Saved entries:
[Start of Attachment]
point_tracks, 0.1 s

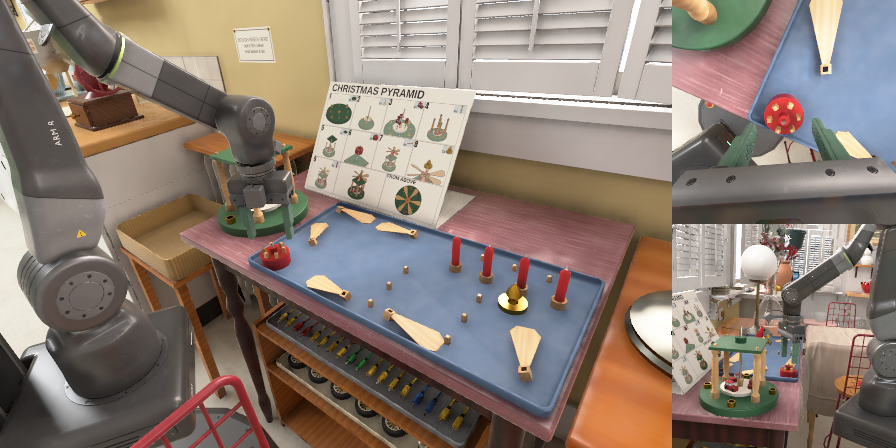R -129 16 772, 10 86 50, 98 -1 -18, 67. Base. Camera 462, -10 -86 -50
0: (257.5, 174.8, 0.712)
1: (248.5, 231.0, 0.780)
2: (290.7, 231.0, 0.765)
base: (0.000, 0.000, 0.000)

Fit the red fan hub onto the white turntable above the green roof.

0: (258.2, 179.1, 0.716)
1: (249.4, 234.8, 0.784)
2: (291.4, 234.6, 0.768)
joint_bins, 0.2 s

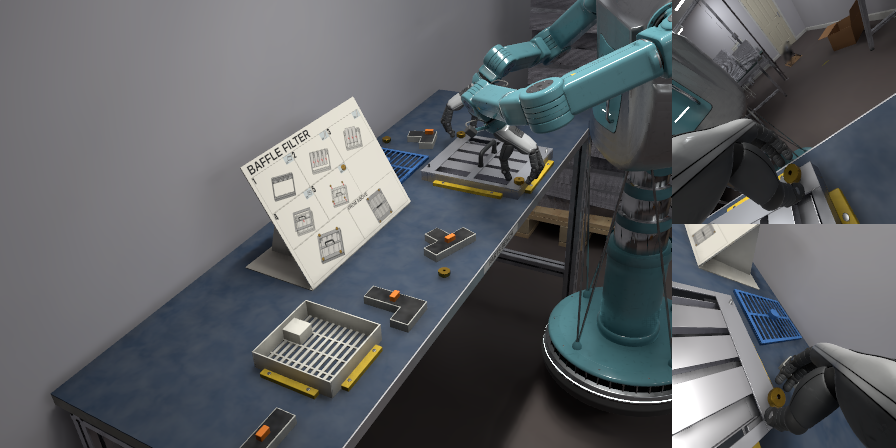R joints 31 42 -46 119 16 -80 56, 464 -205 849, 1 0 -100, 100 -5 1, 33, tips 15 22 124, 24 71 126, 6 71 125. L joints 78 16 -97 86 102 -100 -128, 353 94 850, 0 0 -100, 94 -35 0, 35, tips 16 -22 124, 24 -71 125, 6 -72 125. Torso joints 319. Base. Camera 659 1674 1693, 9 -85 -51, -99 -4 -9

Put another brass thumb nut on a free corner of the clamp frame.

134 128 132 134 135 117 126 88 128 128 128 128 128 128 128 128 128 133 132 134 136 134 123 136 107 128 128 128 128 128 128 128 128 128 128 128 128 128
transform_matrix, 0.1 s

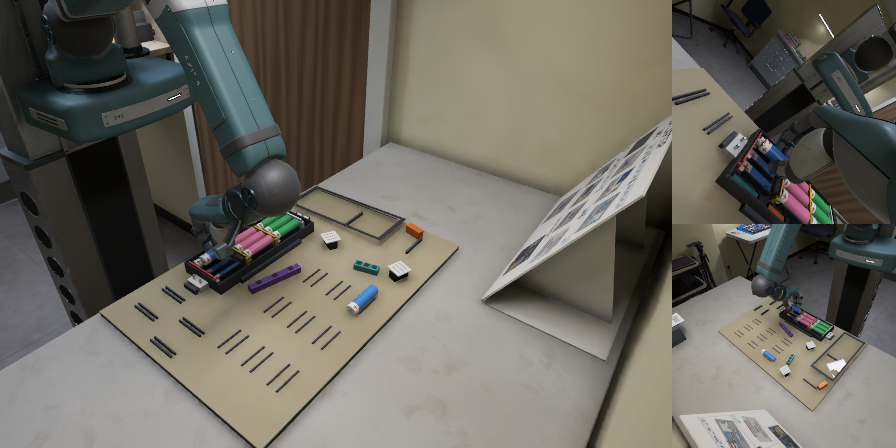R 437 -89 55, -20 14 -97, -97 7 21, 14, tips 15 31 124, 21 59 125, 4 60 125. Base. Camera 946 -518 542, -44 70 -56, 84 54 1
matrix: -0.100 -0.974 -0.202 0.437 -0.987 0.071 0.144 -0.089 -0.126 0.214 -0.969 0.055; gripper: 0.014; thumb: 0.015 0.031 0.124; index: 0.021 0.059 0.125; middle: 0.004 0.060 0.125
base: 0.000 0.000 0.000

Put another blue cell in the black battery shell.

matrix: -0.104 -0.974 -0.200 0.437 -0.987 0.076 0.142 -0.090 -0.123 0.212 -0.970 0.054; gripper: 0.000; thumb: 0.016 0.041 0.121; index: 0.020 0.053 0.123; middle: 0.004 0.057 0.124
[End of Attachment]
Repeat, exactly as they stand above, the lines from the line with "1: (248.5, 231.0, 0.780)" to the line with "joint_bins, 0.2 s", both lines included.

1: (248.5, 231.0, 0.780)
2: (290.7, 231.0, 0.765)
base: (0.000, 0.000, 0.000)

Fit the red fan hub onto the white turntable above the green roof.

0: (258.2, 179.1, 0.716)
1: (249.4, 234.8, 0.784)
2: (291.4, 234.6, 0.768)
joint_bins, 0.2 s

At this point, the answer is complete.